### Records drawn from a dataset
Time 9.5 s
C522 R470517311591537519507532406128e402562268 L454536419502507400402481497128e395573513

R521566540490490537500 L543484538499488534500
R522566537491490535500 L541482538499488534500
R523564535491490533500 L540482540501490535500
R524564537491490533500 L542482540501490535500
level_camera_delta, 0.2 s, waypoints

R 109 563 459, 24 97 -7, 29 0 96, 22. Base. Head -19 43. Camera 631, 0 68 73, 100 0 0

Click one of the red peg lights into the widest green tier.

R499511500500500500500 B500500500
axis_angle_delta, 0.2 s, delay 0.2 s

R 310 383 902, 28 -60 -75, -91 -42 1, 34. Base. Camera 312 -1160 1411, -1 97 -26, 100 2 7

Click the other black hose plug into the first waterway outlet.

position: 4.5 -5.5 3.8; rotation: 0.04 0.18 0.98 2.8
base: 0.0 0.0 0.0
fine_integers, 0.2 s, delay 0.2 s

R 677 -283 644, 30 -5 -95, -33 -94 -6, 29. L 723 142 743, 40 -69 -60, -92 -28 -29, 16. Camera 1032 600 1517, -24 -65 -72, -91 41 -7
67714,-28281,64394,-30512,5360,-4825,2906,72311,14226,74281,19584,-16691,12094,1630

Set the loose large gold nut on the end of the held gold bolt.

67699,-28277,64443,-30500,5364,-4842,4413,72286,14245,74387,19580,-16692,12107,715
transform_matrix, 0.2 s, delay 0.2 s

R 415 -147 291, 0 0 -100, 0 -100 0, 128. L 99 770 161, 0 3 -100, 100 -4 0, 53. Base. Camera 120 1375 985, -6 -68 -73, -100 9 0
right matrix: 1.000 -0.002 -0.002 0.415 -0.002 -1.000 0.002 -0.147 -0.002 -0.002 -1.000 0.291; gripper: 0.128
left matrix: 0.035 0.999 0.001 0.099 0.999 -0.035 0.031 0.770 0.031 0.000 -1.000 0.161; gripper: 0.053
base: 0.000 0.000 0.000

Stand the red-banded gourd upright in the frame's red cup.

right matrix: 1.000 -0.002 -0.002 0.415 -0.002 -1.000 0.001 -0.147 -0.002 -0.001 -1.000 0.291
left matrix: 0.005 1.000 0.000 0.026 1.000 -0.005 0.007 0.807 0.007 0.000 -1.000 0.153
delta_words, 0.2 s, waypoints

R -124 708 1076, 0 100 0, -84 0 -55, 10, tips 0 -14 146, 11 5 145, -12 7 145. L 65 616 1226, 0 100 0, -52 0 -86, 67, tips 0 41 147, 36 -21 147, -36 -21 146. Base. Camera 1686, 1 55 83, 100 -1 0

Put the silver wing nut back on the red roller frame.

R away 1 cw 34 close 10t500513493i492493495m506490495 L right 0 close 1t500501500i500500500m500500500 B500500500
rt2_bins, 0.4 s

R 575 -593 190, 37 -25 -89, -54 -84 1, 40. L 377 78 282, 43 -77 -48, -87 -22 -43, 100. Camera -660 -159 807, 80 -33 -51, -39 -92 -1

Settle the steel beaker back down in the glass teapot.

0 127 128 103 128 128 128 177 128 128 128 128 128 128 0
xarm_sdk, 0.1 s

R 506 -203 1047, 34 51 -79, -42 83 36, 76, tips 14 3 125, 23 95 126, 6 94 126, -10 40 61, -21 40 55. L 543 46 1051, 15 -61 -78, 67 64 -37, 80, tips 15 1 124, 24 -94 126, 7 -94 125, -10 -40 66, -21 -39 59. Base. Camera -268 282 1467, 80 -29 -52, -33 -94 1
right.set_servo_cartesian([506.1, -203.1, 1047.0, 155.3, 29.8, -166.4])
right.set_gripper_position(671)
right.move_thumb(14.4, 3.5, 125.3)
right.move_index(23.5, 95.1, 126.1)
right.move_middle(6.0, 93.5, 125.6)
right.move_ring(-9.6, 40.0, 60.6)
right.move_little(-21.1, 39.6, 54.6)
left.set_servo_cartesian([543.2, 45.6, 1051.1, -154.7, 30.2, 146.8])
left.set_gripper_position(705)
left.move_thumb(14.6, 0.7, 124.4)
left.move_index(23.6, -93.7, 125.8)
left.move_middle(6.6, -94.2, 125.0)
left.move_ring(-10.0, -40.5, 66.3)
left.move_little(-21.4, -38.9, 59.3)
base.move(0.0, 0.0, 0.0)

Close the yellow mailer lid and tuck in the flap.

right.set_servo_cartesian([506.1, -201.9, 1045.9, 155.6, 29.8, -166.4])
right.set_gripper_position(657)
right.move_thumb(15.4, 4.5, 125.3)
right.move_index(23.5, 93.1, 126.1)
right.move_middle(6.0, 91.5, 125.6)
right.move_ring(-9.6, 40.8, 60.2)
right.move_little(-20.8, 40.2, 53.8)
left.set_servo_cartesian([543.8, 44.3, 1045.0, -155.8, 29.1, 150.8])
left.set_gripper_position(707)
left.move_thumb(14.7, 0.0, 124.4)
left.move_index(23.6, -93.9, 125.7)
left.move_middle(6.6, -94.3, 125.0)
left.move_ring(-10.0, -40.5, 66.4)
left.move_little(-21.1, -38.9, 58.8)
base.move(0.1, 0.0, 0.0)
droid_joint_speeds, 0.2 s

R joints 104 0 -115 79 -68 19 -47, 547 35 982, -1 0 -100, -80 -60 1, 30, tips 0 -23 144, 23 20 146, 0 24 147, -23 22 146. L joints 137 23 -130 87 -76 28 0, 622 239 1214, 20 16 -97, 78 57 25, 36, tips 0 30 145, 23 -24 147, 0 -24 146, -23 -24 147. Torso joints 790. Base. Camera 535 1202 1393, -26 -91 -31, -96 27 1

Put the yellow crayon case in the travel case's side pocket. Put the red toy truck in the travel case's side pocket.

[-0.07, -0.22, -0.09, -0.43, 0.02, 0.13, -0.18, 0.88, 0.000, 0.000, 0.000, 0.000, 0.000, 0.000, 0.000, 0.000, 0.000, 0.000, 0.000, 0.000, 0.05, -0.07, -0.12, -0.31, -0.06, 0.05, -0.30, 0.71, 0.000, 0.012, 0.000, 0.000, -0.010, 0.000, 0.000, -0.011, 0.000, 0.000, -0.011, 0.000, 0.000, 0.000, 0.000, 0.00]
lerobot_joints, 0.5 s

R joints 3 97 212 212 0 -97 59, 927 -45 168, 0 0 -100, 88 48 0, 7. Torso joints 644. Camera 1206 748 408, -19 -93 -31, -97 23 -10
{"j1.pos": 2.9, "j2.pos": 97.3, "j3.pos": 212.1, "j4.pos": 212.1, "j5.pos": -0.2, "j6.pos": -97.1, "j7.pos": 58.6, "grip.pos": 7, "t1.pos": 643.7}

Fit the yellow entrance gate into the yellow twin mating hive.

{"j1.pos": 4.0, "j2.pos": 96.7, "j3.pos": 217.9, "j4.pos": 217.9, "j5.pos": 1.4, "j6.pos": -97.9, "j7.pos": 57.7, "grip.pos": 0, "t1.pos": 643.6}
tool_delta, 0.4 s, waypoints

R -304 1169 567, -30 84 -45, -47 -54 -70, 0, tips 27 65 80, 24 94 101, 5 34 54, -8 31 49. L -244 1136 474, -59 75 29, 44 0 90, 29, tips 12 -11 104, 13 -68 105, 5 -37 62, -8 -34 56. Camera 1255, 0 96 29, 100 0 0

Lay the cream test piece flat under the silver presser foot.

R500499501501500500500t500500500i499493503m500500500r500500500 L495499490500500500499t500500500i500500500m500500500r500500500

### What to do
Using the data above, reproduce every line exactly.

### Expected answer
Time 9.5 s
C522 R470517311591537519507532406128e402562268 L454536419502507400402481497128e395573513

R521566540490490537500 L543484538499488534500
R522566537491490535500 L541482538499488534500
R523564535491490533500 L540482540501490535500
R524564537491490533500 L542482540501490535500
level_camera_delta, 0.2 s, waypoints

R 109 563 459, 24 97 -7, 29 0 96, 22. Base. Head -19 43. Camera 631, 0 68 73, 100 0 0

Click one of the red peg lights into the widest green tier.

R499511500500500500500 B500500500
axis_angle_delta, 0.2 s, delay 0.2 s

R 310 383 902, 28 -60 -75, -91 -42 1, 34. Base. Camera 312 -1160 1411, -1 97 -26, 100 2 7

Click the other black hose plug into the first waterway outlet.

position: 4.5 -5.5 3.8; rotation: 0.04 0.18 0.98 2.8
base: 0.0 0.0 0.0
fine_integers, 0.2 s, delay 0.2 s

R 677 -283 644, 30 -5 -95, -33 -94 -6, 29. L 723 142 743, 40 -69 -60, -92 -28 -29, 16. Camera 1032 600 1517, -24 -65 -72, -91 41 -7
67714,-28281,64394,-30512,5360,-4825,2906,72311,14226,74281,19584,-16691,12094,1630

Set the loose large gold nut on the end of the held gold bolt.

67699,-28277,64443,-30500,5364,-4842,4413,72286,14245,74387,19580,-16692,12107,715
transform_matrix, 0.2 s, delay 0.2 s

R 415 -147 291, 0 0 -100, 0 -100 0, 128. L 99 770 161, 0 3 -100, 100 -4 0, 53. Base. Camera 120 1375 985, -6 -68 -73, -100 9 0
right matrix: 1.000 -0.002 -0.002 0.415 -0.002 -1.000 0.002 -0.147 -0.002 -0.002 -1.000 0.291; gripper: 0.128
left matrix: 0.035 0.999 0.001 0.099 0.999 -0.035 0.031 0.770 0.031 0.000 -1.000 0.161; gripper: 0.053
base: 0.000 0.000 0.000

Stand the red-banded gourd upright in the frame's red cup.

right matrix: 1.000 -0.002 -0.002 0.415 -0.002 -1.000 0.001 -0.147 -0.002 -0.001 -1.000 0.291
left matrix: 0.005 1.000 0.000 0.026 1.000 -0.005 0.007 0.807 0.007 0.000 -1.000 0.153
delta_words, 0.2 s, waypoints

R -124 708 1076, 0 100 0, -84 0 -55, 10, tips 0 -14 146, 11 5 145, -12 7 145. L 65 616 1226, 0 100 0, -52 0 -86, 67, tips 0 41 147, 36 -21 147, -36 -21 146. Base. Camera 1686, 1 55 83, 100 -1 0

Put the silver wing nut back on the red roller frame.

R away 1 cw 34 close 10t500513493i492493495m506490495 L right 0 close 1t500501500i500500500m500500500 B500500500
rt2_bins, 0.4 s

R 575 -593 190, 37 -25 -89, -54 -84 1, 40. L 377 78 282, 43 -77 -48, -87 -22 -43, 100. Camera -660 -159 807, 80 -33 -51, -39 -92 -1

Settle the steel beaker back down in the glass teapot.

0 127 128 103 128 128 128 177 128 128 128 128 128 128 0
xarm_sdk, 0.1 s

R 506 -203 1047, 34 51 -79, -42 83 36, 76, tips 14 3 125, 23 95 126, 6 94 126, -10 40 61, -21 40 55. L 543 46 1051, 15 -61 -78, 67 64 -37, 80, tips 15 1 124, 24 -94 126, 7 -94 125, -10 -40 66, -21 -39 59. Base. Camera -268 282 1467, 80 -29 -52, -33 -94 1
right.set_servo_cartesian([506.1, -203.1, 1047.0, 155.3, 29.8, -166.4])
right.set_gripper_position(671)
right.move_thumb(14.4, 3.5, 125.3)
right.move_index(23.5, 95.1, 126.1)
right.move_middle(6.0, 93.5, 125.6)
right.move_ring(-9.6, 40.0, 60.6)
right.move_little(-21.1, 39.6, 54.6)
left.set_servo_cartesian([543.2, 45.6, 1051.1, -154.7, 30.2, 146.8])
left.set_gripper_position(705)
left.move_thumb(14.6, 0.7, 124.4)
left.move_index(23.6, -93.7, 125.8)
left.move_middle(6.6, -94.2, 125.0)
left.move_ring(-10.0, -40.5, 66.3)
left.move_little(-21.4, -38.9, 59.3)
base.move(0.0, 0.0, 0.0)

Close the yellow mailer lid and tuck in the flap.

right.set_servo_cartesian([506.1, -201.9, 1045.9, 155.6, 29.8, -166.4])
right.set_gripper_position(657)
right.move_thumb(15.4, 4.5, 125.3)
right.move_index(23.5, 93.1, 126.1)
right.move_middle(6.0, 91.5, 125.6)
right.move_ring(-9.6, 40.8, 60.2)
right.move_little(-20.8, 40.2, 53.8)
left.set_servo_cartesian([543.8, 44.3, 1045.0, -155.8, 29.1, 150.8])
left.set_gripper_position(707)
left.move_thumb(14.7, 0.0, 124.4)
left.move_index(23.6, -93.9, 125.7)
left.move_middle(6.6, -94.3, 125.0)
left.move_ring(-10.0, -40.5, 66.4)
left.move_little(-21.1, -38.9, 58.8)
base.move(0.1, 0.0, 0.0)
droid_joint_speeds, 0.2 s

R joints 104 0 -115 79 -68 19 -47, 547 35 982, -1 0 -100, -80 -60 1, 30, tips 0 -23 144, 23 20 146, 0 24 147, -23 22 146. L joints 137 23 -130 87 -76 28 0, 622 239 1214, 20 16 -97, 78 57 25, 36, tips 0 30 145, 23 -24 147, 0 -24 146, -23 -24 147. Torso joints 790. Base. Camera 535 1202 1393, -26 -91 -31, -96 27 1

Put the yellow crayon case in the travel case's side pocket. Put the red toy truck in the travel case's side pocket.

[-0.07, -0.22, -0.09, -0.43, 0.02, 0.13, -0.18, 0.88, 0.000, 0.000, 0.000, 0.000, 0.000, 0.000, 0.000, 0.000, 0.000, 0.000, 0.000, 0.000, 0.05, -0.07, -0.12, -0.31, -0.06, 0.05, -0.30, 0.71, 0.000, 0.012, 0.000, 0.000, -0.010, 0.000, 0.000, -0.011, 0.000, 0.000, -0.011, 0.000, 0.000, 0.000, 0.000, 0.00]
lerobot_joints, 0.5 s

R joints 3 97 212 212 0 -97 59, 927 -45 168, 0 0 -100, 88 48 0, 7. Torso joints 644. Camera 1206 748 408, -19 -93 -31, -97 23 -10
{"j1.pos": 2.9, "j2.pos": 97.3, "j3.pos": 212.1, "j4.pos": 212.1, "j5.pos": -0.2, "j6.pos": -97.1, "j7.pos": 58.6, "grip.pos": 7, "t1.pos": 643.7}

Fit the yellow entrance gate into the yellow twin mating hive.

{"j1.pos": 4.0, "j2.pos": 96.7, "j3.pos": 217.9, "j4.pos": 217.9, "j5.pos": 1.4, "j6.pos": -97.9, "j7.pos": 57.7, "grip.pos": 0, "t1.pos": 643.6}
tool_delta, 0.4 s, waypoints

R -304 1169 567, -30 84 -45, -47 -54 -70, 0, tips 27 65 80, 24 94 101, 5 34 54, -8 31 49. L -244 1136 474, -59 75 29, 44 0 90, 29, tips 12 -11 104, 13 -68 105, 5 -37 62, -8 -34 56. Camera 1255, 0 96 29, 100 0 0

Lay the cream test piece flat under the silver presser foot.

R500499501501500500500t500500500i499493503m500500500r500500500 L495499490500500500499t500500500i500500500m500500500r500500500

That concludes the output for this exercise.